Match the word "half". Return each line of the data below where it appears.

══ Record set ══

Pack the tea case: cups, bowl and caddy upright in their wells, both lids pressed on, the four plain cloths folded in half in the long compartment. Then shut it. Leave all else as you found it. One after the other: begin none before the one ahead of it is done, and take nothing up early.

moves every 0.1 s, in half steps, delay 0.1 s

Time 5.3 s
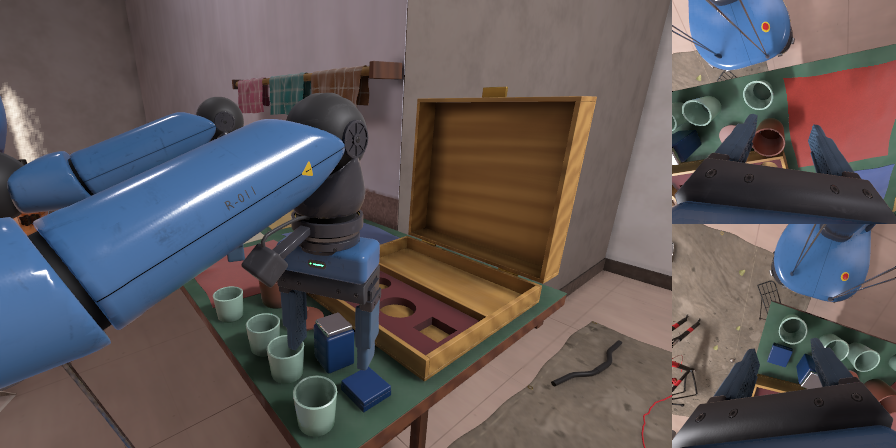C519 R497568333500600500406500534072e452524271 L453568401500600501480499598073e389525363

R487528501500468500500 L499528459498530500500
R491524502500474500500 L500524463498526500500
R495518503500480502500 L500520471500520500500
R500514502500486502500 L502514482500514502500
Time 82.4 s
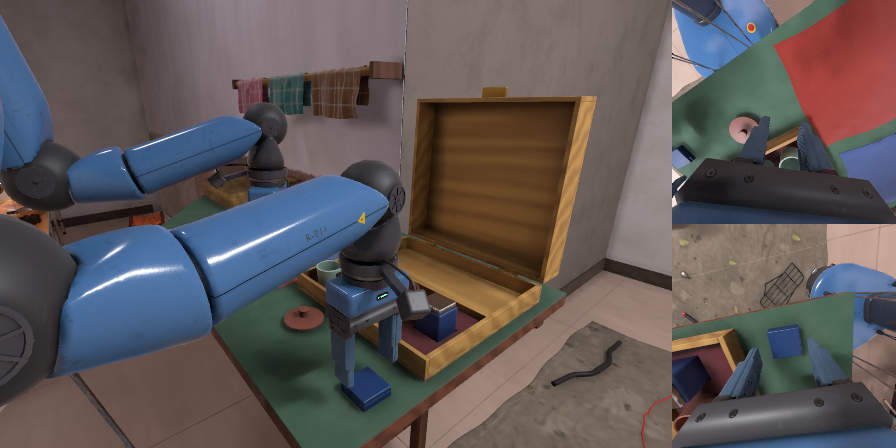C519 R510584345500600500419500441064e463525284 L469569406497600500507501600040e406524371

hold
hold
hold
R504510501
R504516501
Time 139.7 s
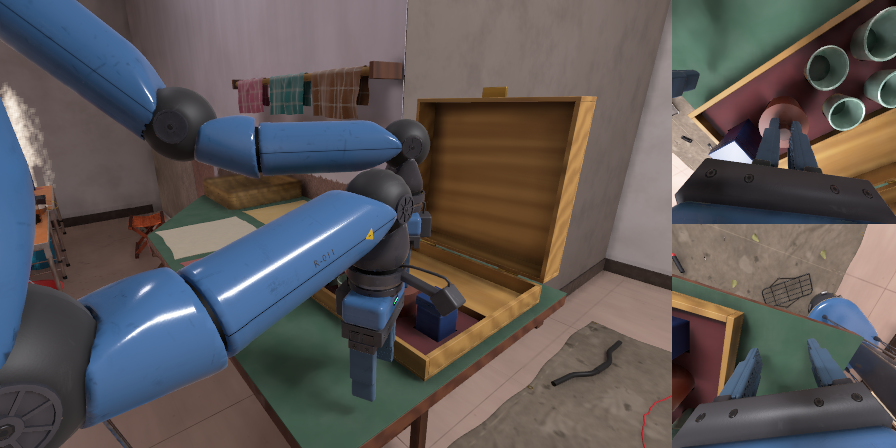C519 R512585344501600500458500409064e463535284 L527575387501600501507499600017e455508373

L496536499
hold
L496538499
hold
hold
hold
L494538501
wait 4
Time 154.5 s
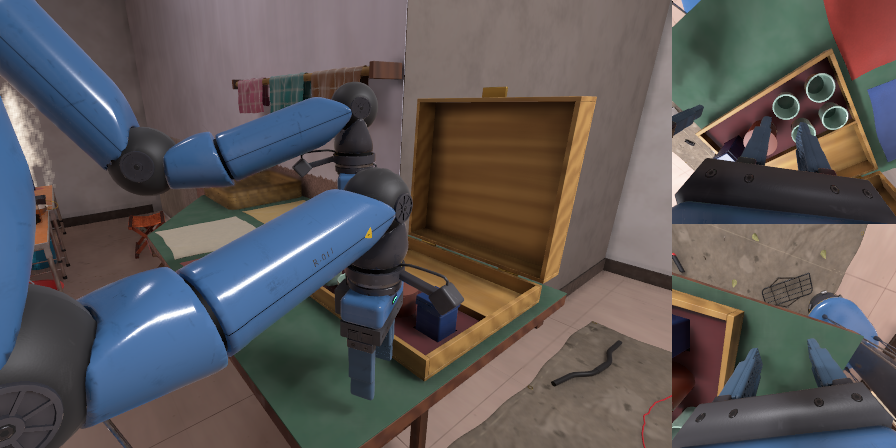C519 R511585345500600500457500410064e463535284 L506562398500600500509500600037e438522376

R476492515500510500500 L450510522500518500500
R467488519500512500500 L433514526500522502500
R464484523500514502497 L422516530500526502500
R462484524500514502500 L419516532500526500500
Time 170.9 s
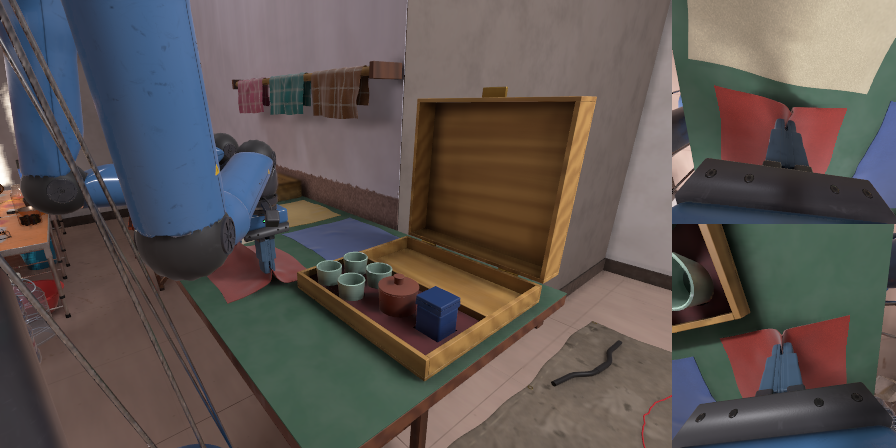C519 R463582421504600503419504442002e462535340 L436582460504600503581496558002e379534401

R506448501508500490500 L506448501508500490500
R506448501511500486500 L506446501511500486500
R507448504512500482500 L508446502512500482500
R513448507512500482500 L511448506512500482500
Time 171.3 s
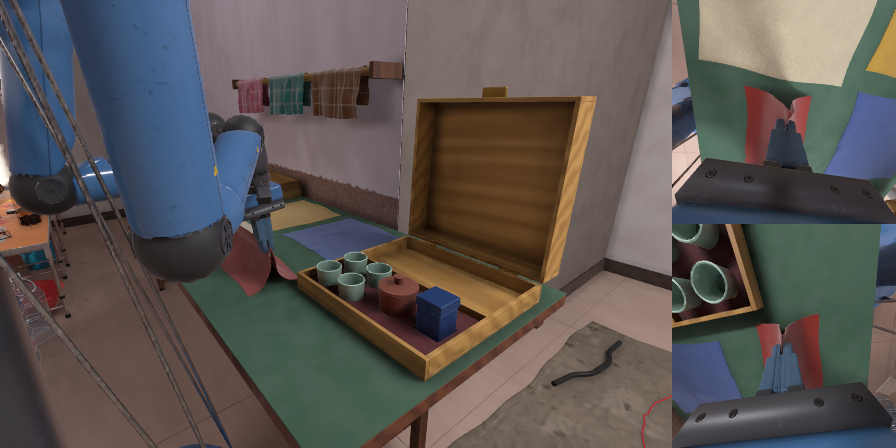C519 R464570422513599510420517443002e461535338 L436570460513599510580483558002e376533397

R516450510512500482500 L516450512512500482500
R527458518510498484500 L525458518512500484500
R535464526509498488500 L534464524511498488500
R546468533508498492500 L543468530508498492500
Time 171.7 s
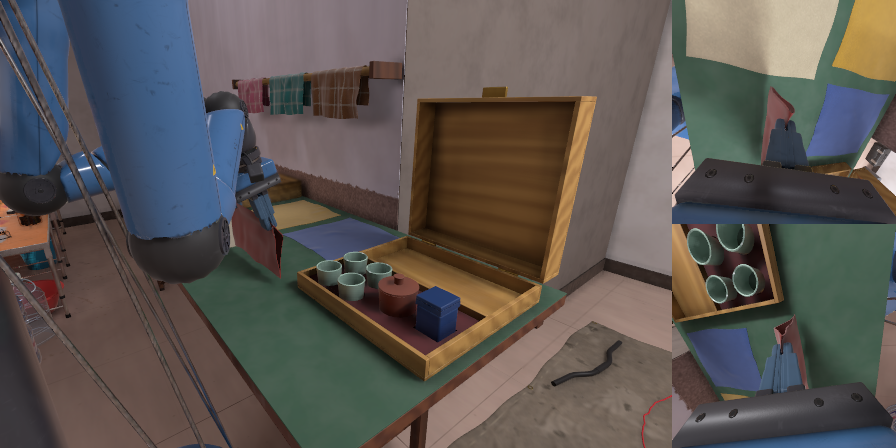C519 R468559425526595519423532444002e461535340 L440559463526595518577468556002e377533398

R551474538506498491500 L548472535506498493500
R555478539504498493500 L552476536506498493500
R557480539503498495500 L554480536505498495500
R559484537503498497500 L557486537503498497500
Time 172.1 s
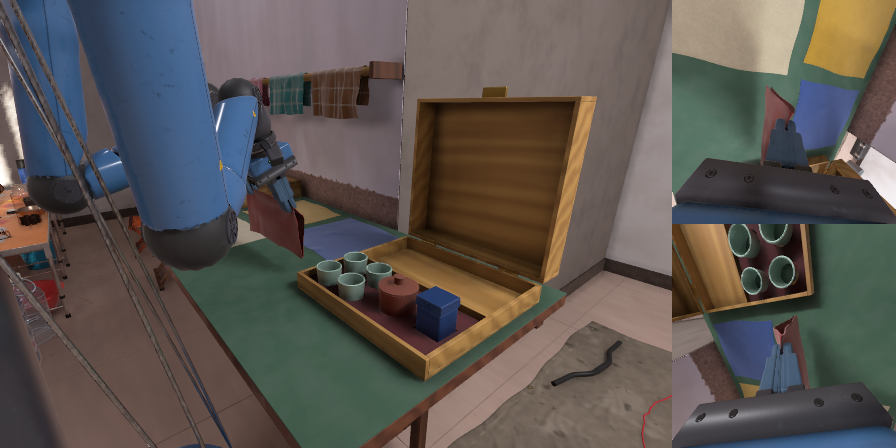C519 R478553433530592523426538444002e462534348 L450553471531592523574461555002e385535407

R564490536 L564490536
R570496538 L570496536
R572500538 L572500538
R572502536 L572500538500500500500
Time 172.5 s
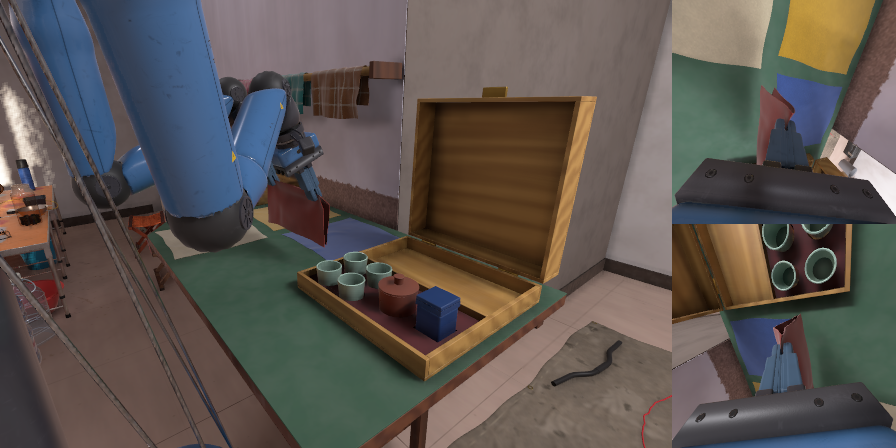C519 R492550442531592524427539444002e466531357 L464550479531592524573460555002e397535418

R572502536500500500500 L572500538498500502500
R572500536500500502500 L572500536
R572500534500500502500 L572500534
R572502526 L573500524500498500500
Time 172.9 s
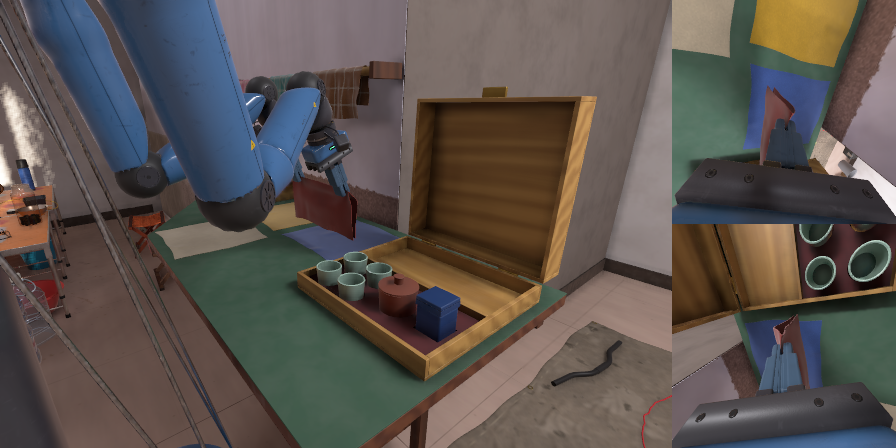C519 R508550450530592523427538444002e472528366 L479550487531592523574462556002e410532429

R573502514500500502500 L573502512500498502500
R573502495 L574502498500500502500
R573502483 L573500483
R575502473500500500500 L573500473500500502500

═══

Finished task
Pack the tea case: cups, bowl and caddy upright in their wells, both lids pressed on, the four plain cloths folded in half in the long compartment. Then shut it. Leave all else as you found it. One after the other: begin none before the one ahead of it is done, and take nothing up early.
moves every 0.1 s, in half steps, delay 0.1 s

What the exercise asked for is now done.